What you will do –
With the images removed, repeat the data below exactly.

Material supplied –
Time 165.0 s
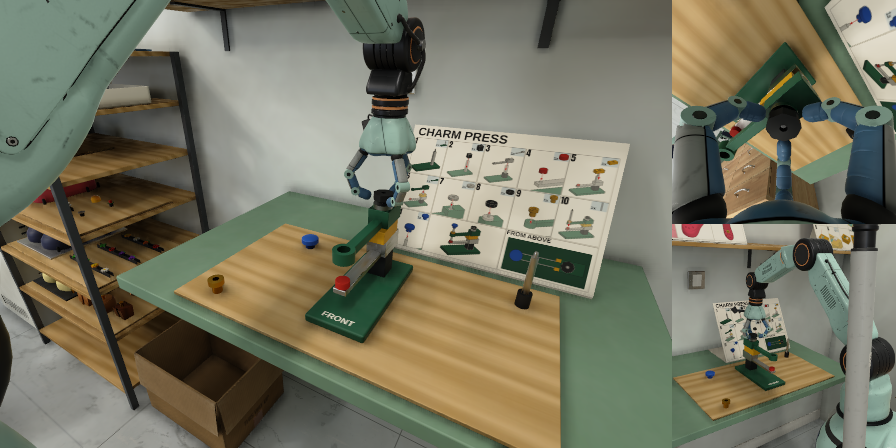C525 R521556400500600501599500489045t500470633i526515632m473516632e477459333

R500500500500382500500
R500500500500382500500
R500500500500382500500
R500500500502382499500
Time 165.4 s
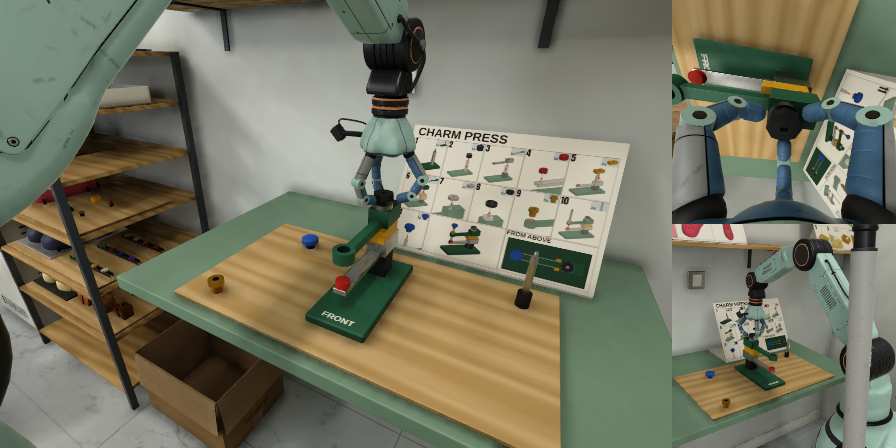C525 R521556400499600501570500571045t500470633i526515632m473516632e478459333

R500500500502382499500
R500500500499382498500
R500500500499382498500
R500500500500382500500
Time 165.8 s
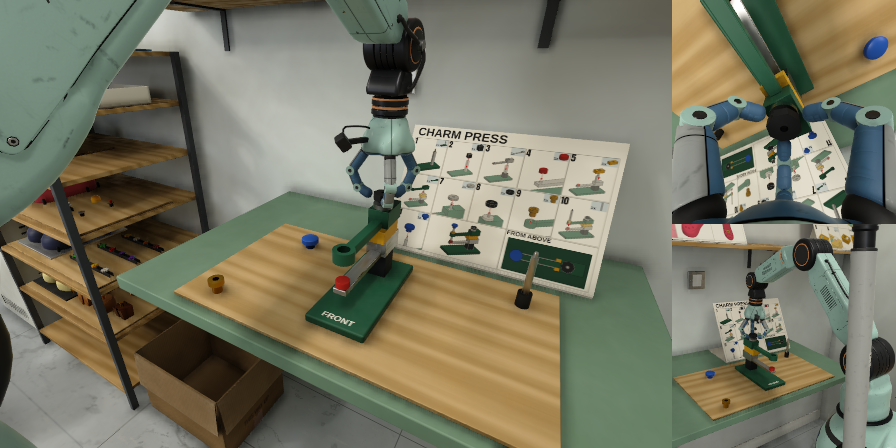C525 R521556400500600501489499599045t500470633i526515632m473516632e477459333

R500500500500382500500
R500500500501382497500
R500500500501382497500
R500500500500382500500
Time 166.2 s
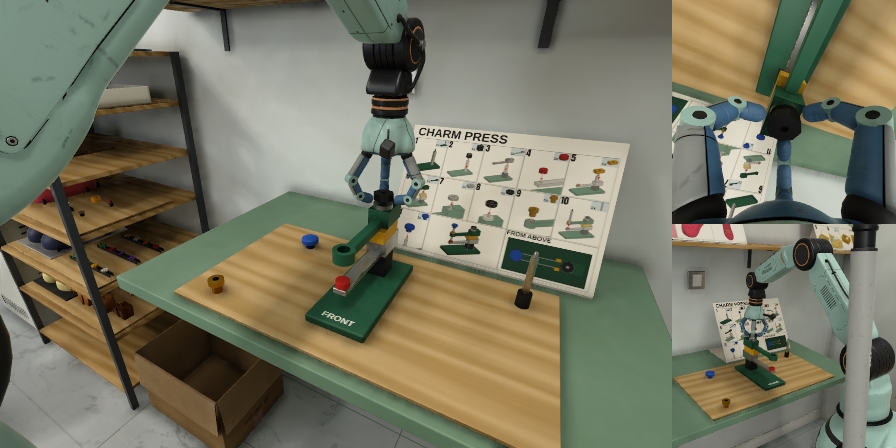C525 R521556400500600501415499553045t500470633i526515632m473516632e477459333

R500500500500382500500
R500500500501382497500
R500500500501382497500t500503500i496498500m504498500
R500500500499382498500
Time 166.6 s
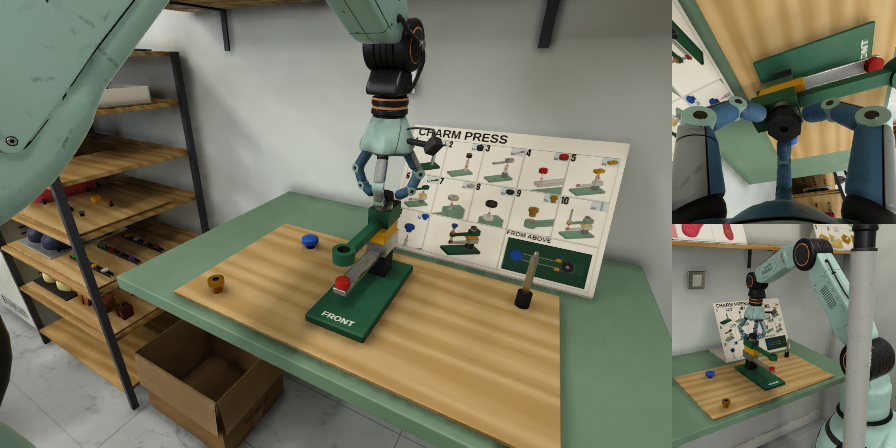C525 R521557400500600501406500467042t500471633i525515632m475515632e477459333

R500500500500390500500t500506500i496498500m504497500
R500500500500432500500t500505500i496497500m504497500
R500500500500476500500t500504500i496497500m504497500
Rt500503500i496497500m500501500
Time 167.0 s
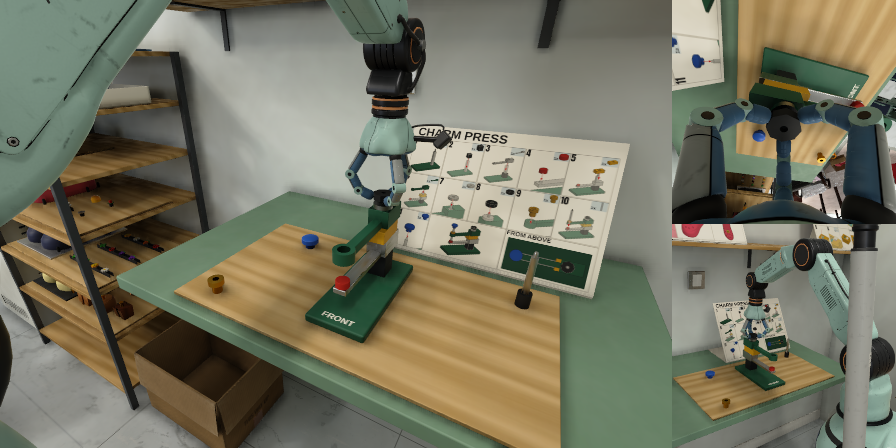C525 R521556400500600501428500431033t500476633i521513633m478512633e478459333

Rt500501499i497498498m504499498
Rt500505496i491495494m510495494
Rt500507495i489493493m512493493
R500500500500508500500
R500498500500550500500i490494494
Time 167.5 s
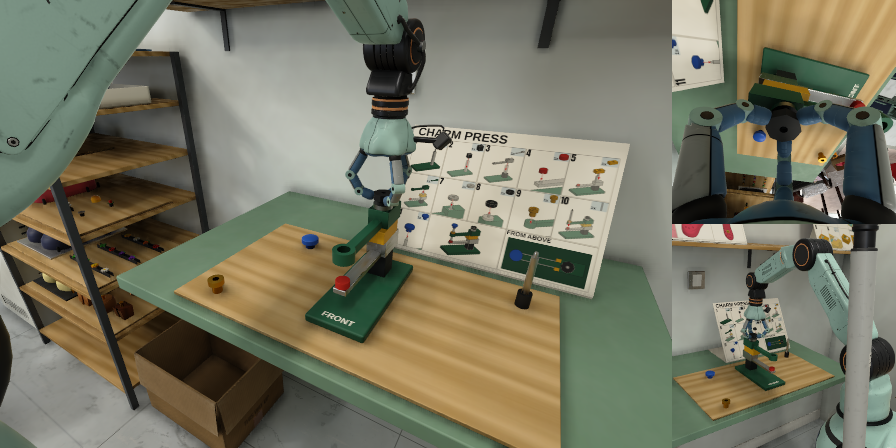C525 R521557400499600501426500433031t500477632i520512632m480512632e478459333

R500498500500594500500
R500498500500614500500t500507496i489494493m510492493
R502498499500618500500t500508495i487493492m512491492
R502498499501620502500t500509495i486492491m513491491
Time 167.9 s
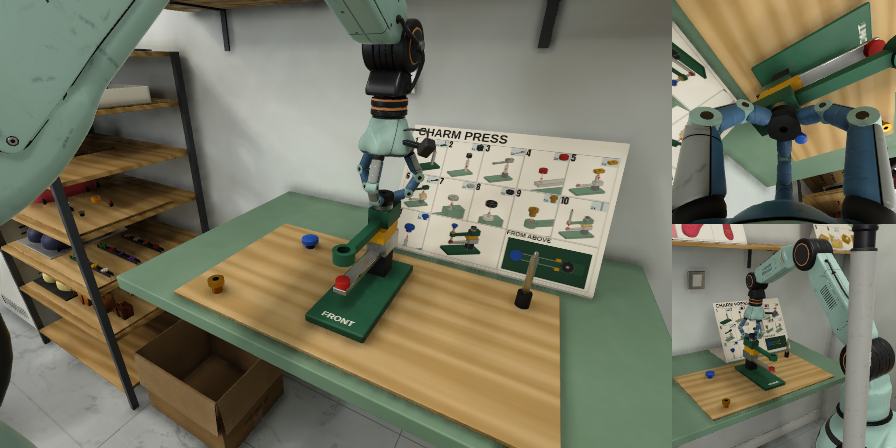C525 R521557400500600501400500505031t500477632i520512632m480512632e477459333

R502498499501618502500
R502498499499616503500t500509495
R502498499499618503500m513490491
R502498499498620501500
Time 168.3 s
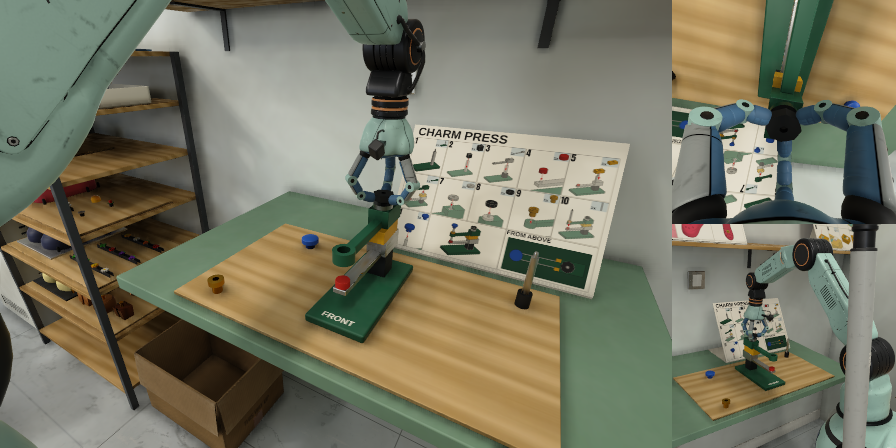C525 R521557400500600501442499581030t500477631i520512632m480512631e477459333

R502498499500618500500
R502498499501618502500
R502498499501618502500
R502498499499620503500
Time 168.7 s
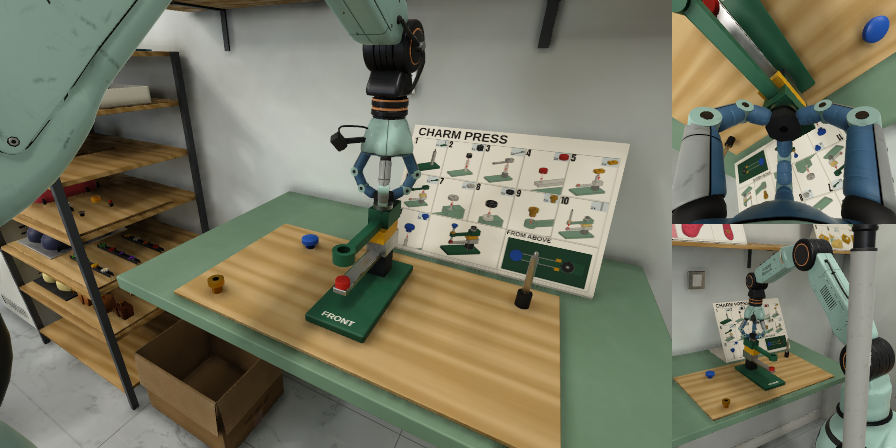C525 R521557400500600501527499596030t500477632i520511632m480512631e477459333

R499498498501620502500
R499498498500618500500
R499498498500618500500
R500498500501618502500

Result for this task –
Time 165.0 s
C525 R521556400500600501599500489045t500470633i526515632m473516632e477459333

R500500500500382500500
R500500500500382500500
R500500500500382500500
R500500500502382499500
Time 165.4 s
C525 R521556400499600501570500571045t500470633i526515632m473516632e478459333

R500500500502382499500
R500500500499382498500
R500500500499382498500
R500500500500382500500
Time 165.8 s
C525 R521556400500600501489499599045t500470633i526515632m473516632e477459333

R500500500500382500500
R500500500501382497500
R500500500501382497500
R500500500500382500500
Time 166.2 s
C525 R521556400500600501415499553045t500470633i526515632m473516632e477459333

R500500500500382500500
R500500500501382497500
R500500500501382497500t500503500i496498500m504498500
R500500500499382498500
Time 166.6 s
C525 R521557400500600501406500467042t500471633i525515632m475515632e477459333

R500500500500390500500t500506500i496498500m504497500
R500500500500432500500t500505500i496497500m504497500
R500500500500476500500t500504500i496497500m504497500
Rt500503500i496497500m500501500
Time 167.0 s
C525 R521556400500600501428500431033t500476633i521513633m478512633e478459333

Rt500501499i497498498m504499498
Rt500505496i491495494m510495494
Rt500507495i489493493m512493493
R500500500500508500500
R500498500500550500500i490494494
Time 167.5 s
C525 R521557400499600501426500433031t500477632i520512632m480512632e478459333

R500498500500594500500
R500498500500614500500t500507496i489494493m510492493
R502498499500618500500t500508495i487493492m512491492
R502498499501620502500t500509495i486492491m513491491
Time 167.9 s
C525 R521557400500600501400500505031t500477632i520512632m480512632e477459333

R502498499501618502500
R502498499499616503500t500509495
R502498499499618503500m513490491
R502498499498620501500
Time 168.3 s
C525 R521557400500600501442499581030t500477631i520512632m480512631e477459333

R502498499500618500500
R502498499501618502500
R502498499501618502500
R502498499499620503500
Time 168.7 s
C525 R521557400500600501527499596030t500477632i520511632m480512631e477459333

R499498498501620502500
R499498498500618500500
R499498498500618500500
R500498500501618502500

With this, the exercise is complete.